Мы требовали яиц к утреннему завтраку, но хозяин отказывал.

– Яйца к завтраку, яйца к обеду, но не утром, – спокойно объявлял он. – Яйца за утренним чаем очень нездорово.

Наконец нам удалось объяснить, что мы хотим яичницу с ветчиной. Он в ужасе всплеснул руками.

– Ветчину! – воскликнул он. – Да, ее можно достать, но только гои едят ветчину. Я вам не дам ветчины.

Под арестом в Холме

Сотне кубанских казаков, стоявшей в Холме, только и было дела, что гарцовать на своих лошадях и сторожить нас. Сто полудиких гигантов, увешанных старинными доспехами. Высокие меховые шапки, длинные малиновые, синие или зеленые черкески, стянутые в талии, с косыми патронными карманами по обеим сторонам груди, изогнутые ятаганы, выложенные золотом и серебром, кинжалы с драгоценными камнями, сапоги с острыми, загнутыми кверху носками…

Сначала наблюдение за арестованными развлекало их своей новизной. Днем уже знавшие нас приводили своих приятелей посмотреть. А в промежутках, ночью, те, что не смогли прийти днем, шумно вторгались в нашу комнату, зажигали лампу и будили нас, толкая ножнами.

Они были точно дети-переростки. Некоторые приходили, нервно теребя рукоятку сабли и следя за тем, чтобы мы не оказались за их спиной. Другие – застенчиво и доверчиво, готовые стать друзьями. Эти целыми часами внимательно изучали французско-русский словарь, по складам рассказывая историю своей жизни. В особенности один дружески настроенный казак проводил почти все свое время с Робинзоном, и оба они горестно плакались о своих домах и детях. За эти восемь дней вся сотня перебывала у нас несколько раз. Они получили свои портреты, с непрестанным любопытством все снова и снова пересматривали наши вещи, щупали материю нашего платья, курили наши папиросы, дивились картинам Робинзона, изображавшим нью-йоркские виды, и бесконечно спорили между собой – действительно ли мы немецкие шпионы. Ни один из них никогда не был в Западной Европе, и они совершенно не знали, что она собой представляет.

Для большинства из них было безразлично – немцы мы или нет, но один жиденький парнишка с злым лицом и светлыми усами обращался с нами, как с пойманным ненавистным врагом. Когда он стоял у нас на часах, он шумно и без стука вваливался в комнату, расправлялся с нашими папиросами и попадавшимися ему под руку деньгами. Иногда, когда я читал, он вырывал книгу из моих рук. Мы прозвали его Иваном. На чистом английском языке мы предлагали ему прекратить это. Он нагло возражал нам по-русски. И так это повторялось изо дня в день.

Как-то раз, войдя к нам, Иван подскочил к столу, сгреб полную горсть папирос и сплюнул на пол.

– Пошел вон, Иван! – закричал Робинзон.

Иван выругался по-русски.

– Убирайся вон, или мы выставим тебя!

Казак стоял спиной ко мне, дверь была открыта.
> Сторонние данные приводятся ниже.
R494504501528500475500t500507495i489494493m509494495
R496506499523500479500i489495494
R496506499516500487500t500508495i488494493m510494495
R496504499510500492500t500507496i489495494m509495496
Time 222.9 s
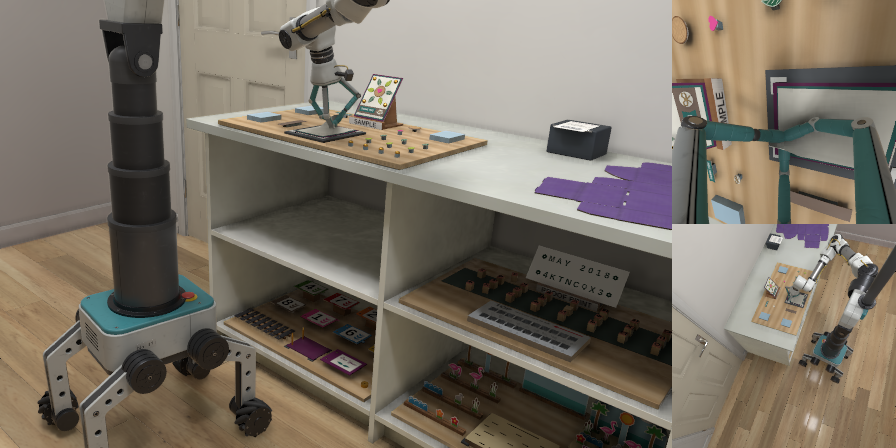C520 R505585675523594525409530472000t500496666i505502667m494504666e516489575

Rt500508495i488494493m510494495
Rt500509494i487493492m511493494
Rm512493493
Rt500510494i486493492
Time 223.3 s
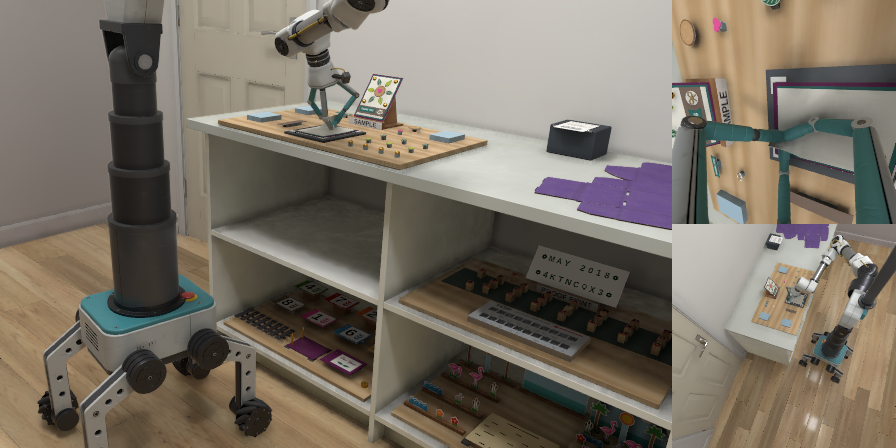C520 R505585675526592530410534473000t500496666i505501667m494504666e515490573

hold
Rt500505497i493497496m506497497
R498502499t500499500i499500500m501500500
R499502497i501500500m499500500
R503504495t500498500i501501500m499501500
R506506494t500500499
Я неожиданно обхватил его сзади за поясницу и, пробежав вместе с ним до площадки, дал ему пинка. Стуча шашкой и кинжалом, он покатился вниз по ступенькам длинной лестницы. Вскочив на ноги, он с яростным воплем выхватил свою шашку и угрожающе стал подниматься наверх. Робинзон и я держали дверь. Иван просунул клинок в щель и, злобно мыча, стал махать им. Стоявшие на площадке казаки прислонились к стене и принялись хохотать. В конце концов Иван ушел и никогда больше не показывался у нас…

Три раза в день казаки проезжали верхом по крутой улице около отеля и поворачивали налево. Они дико распевали длинную возбуждающую песнь, похожую на суровый старый гимн. При их приближении мы всегда высовывались из окна, и все они улыбались, проезжая мимо, оборачивались и рукой приветствовали нас, – все, кроме Ивана, который строил свирепые рожи и грозил нам кулаком, на что мы, высовываясь еще ниже, отвечали ему тем же…

Иногда, душным вечером, когда казак, стоявший во дворе, уставал сторожить нас и уходил, мы карабкались из нашего окна на остроконечную крышу и смотрели вниз на железные крыши и переполненные донельзя улицы города. К югу поднимались на холме два старинных шпица старой величественной католической церкви – остаток славных дней, когда королем Польши был Понятовский. Внизу, на темной боковой улице стояло большое непомеченное номером здание, в котором находились еврейская синагога и хедер – еврейская религиозная школа, – из этого здания день и ночь неслись неясное гудение учеников, читавших нараспев священные книги, и глубокие голоса равви и реббе, горячо споривших о запутанных вопросах "закона".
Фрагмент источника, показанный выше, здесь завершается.